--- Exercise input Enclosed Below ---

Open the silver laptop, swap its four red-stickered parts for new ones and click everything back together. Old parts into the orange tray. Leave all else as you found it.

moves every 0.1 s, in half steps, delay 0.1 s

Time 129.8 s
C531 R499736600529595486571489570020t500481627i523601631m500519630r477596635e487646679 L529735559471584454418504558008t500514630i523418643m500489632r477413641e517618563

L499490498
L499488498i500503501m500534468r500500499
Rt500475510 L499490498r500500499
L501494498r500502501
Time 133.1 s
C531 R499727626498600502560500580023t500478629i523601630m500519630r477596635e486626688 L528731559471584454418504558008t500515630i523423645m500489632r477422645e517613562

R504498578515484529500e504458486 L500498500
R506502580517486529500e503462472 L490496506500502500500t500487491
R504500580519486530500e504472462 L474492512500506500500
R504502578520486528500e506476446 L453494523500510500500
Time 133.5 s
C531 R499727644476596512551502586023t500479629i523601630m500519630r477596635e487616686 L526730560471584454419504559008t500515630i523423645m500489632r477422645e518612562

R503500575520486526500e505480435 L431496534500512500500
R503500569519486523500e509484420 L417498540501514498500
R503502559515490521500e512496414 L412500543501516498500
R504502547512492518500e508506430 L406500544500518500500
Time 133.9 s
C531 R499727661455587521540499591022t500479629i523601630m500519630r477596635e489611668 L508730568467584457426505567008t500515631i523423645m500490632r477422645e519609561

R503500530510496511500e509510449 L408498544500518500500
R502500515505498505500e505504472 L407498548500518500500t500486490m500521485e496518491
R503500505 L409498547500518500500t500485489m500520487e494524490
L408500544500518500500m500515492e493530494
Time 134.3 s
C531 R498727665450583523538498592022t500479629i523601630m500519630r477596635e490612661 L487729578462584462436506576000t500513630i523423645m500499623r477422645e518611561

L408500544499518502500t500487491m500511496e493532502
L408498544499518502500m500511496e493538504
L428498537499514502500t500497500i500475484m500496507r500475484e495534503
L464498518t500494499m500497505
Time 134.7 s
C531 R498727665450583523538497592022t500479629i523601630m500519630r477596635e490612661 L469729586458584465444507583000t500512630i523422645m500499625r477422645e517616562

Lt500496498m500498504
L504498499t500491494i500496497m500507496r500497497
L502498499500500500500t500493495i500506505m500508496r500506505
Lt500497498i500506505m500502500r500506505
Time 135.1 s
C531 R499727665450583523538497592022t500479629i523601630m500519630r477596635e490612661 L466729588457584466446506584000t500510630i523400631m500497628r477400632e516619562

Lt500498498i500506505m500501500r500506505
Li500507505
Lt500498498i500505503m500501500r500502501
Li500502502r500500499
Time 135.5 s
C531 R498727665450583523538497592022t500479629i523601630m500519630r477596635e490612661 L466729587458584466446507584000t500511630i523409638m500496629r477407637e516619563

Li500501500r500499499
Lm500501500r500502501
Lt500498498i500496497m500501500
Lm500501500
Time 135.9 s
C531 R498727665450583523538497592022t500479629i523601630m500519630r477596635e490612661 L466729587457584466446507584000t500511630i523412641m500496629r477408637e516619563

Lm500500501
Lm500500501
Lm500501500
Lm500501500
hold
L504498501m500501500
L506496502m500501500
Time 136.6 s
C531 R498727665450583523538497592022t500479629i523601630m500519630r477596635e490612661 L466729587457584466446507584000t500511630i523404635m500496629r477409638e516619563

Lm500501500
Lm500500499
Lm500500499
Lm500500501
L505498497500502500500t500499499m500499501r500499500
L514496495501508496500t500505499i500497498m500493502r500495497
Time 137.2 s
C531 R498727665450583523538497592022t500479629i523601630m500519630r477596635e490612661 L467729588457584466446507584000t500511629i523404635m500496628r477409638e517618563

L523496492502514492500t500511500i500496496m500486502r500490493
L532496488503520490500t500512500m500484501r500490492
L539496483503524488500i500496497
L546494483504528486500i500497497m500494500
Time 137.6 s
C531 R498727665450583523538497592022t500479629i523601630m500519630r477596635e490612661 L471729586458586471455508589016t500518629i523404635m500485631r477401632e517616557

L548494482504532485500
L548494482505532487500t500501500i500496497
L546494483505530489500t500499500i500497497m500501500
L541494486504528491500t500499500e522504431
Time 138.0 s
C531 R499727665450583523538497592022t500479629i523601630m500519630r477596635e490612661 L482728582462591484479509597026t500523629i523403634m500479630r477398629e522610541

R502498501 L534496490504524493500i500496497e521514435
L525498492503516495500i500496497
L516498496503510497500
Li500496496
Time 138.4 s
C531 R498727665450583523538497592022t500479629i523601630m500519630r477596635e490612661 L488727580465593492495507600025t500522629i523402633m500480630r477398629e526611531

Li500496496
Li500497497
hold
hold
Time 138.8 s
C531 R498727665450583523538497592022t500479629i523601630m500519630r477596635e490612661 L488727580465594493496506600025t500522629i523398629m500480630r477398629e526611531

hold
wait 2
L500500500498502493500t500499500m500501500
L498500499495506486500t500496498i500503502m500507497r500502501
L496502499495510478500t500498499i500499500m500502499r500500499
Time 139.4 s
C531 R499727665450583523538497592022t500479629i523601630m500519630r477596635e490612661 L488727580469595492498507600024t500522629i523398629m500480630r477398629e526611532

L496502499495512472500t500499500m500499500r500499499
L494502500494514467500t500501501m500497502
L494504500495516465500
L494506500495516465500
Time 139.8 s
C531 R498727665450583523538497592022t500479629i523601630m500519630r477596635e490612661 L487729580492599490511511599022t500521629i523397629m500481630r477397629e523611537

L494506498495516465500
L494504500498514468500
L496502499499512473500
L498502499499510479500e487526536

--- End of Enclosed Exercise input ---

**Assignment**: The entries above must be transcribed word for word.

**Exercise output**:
Open the silver laptop, swap its four red-stickered parts for new ones and click everything back together. Old parts into the orange tray. Leave all else as you found it.

moves every 0.1 s, in half steps, delay 0.1 s

Time 129.8 s
C531 R499736600529595486571489570020t500481627i523601631m500519630r477596635e487646679 L529735559471584454418504558008t500514630i523418643m500489632r477413641e517618563

L499490498
L499488498i500503501m500534468r500500499
Rt500475510 L499490498r500500499
L501494498r500502501
Time 133.1 s
C531 R499727626498600502560500580023t500478629i523601630m500519630r477596635e486626688 L528731559471584454418504558008t500515630i523423645m500489632r477422645e517613562

R504498578515484529500e504458486 L500498500
R506502580517486529500e503462472 L490496506500502500500t500487491
R504500580519486530500e504472462 L474492512500506500500
R504502578520486528500e506476446 L453494523500510500500
Time 133.5 s
C531 R499727644476596512551502586023t500479629i523601630m500519630r477596635e487616686 L526730560471584454419504559008t500515630i523423645m500489632r477422645e518612562

R503500575520486526500e505480435 L431496534500512500500
R503500569519486523500e509484420 L417498540501514498500
R503502559515490521500e512496414 L412500543501516498500
R504502547512492518500e508506430 L406500544500518500500
Time 133.9 s
C531 R499727661455587521540499591022t500479629i523601630m500519630r477596635e489611668 L508730568467584457426505567008t500515631i523423645m500490632r477422645e519609561

R503500530510496511500e509510449 L408498544500518500500
R502500515505498505500e505504472 L407498548500518500500t500486490m500521485e496518491
R503500505 L409498547500518500500t500485489m500520487e494524490
L408500544500518500500m500515492e493530494
Time 134.3 s
C531 R498727665450583523538498592022t500479629i523601630m500519630r477596635e490612661 L487729578462584462436506576000t500513630i523423645m500499623r477422645e518611561

L408500544499518502500t500487491m500511496e493532502
L408498544499518502500m500511496e493538504
L428498537499514502500t500497500i500475484m500496507r500475484e495534503
L464498518t500494499m500497505
Time 134.7 s
C531 R498727665450583523538497592022t500479629i523601630m500519630r477596635e490612661 L469729586458584465444507583000t500512630i523422645m500499625r477422645e517616562

Lt500496498m500498504
L504498499t500491494i500496497m500507496r500497497
L502498499500500500500t500493495i500506505m500508496r500506505
Lt500497498i500506505m500502500r500506505
Time 135.1 s
C531 R499727665450583523538497592022t500479629i523601630m500519630r477596635e490612661 L466729588457584466446506584000t500510630i523400631m500497628r477400632e516619562

Lt500498498i500506505m500501500r500506505
Li500507505
Lt500498498i500505503m500501500r500502501
Li500502502r500500499
Time 135.5 s
C531 R498727665450583523538497592022t500479629i523601630m500519630r477596635e490612661 L466729587458584466446507584000t500511630i523409638m500496629r477407637e516619563

Li500501500r500499499
Lm500501500r500502501
Lt500498498i500496497m500501500
Lm500501500
Time 135.9 s
C531 R498727665450583523538497592022t500479629i523601630m500519630r477596635e490612661 L466729587457584466446507584000t500511630i523412641m500496629r477408637e516619563

Lm500500501
Lm500500501
Lm500501500
Lm500501500
hold
L504498501m500501500
L506496502m500501500
Time 136.6 s
C531 R498727665450583523538497592022t500479629i523601630m500519630r477596635e490612661 L466729587457584466446507584000t500511630i523404635m500496629r477409638e516619563

Lm500501500
Lm500500499
Lm500500499
Lm500500501
L505498497500502500500t500499499m500499501r500499500
L514496495501508496500t500505499i500497498m500493502r500495497
Time 137.2 s
C531 R498727665450583523538497592022t500479629i523601630m500519630r477596635e490612661 L467729588457584466446507584000t500511629i523404635m500496628r477409638e517618563

L523496492502514492500t500511500i500496496m500486502r500490493
L532496488503520490500t500512500m500484501r500490492
L539496483503524488500i500496497
L546494483504528486500i500497497m500494500
Time 137.6 s
C531 R498727665450583523538497592022t500479629i523601630m500519630r477596635e490612661 L471729586458586471455508589016t500518629i523404635m500485631r477401632e517616557

L548494482504532485500
L548494482505532487500t500501500i500496497
L546494483505530489500t500499500i500497497m500501500
L541494486504528491500t500499500e522504431
Time 138.0 s
C531 R499727665450583523538497592022t500479629i523601630m500519630r477596635e490612661 L482728582462591484479509597026t500523629i523403634m500479630r477398629e522610541

R502498501 L534496490504524493500i500496497e521514435
L525498492503516495500i500496497
L516498496503510497500
Li500496496
Time 138.4 s
C531 R498727665450583523538497592022t500479629i523601630m500519630r477596635e490612661 L488727580465593492495507600025t500522629i523402633m500480630r477398629e526611531

Li500496496
Li500497497
hold
hold
Time 138.8 s
C531 R498727665450583523538497592022t500479629i523601630m500519630r477596635e490612661 L488727580465594493496506600025t500522629i523398629m500480630r477398629e526611531

hold
wait 2
L500500500498502493500t500499500m500501500
L498500499495506486500t500496498i500503502m500507497r500502501
L496502499495510478500t500498499i500499500m500502499r500500499
Time 139.4 s
C531 R499727665450583523538497592022t500479629i523601630m500519630r477596635e490612661 L488727580469595492498507600024t500522629i523398629m500480630r477398629e526611532

L496502499495512472500t500499500m500499500r500499499
L494502500494514467500t500501501m500497502
L494504500495516465500
L494506500495516465500
Time 139.8 s
C531 R498727665450583523538497592022t500479629i523601630m500519630r477596635e490612661 L487729580492599490511511599022t500521629i523397629m500481630r477397629e523611537

L494506498495516465500
L494504500498514468500
L496502499499512473500
L498502499499510479500e487526536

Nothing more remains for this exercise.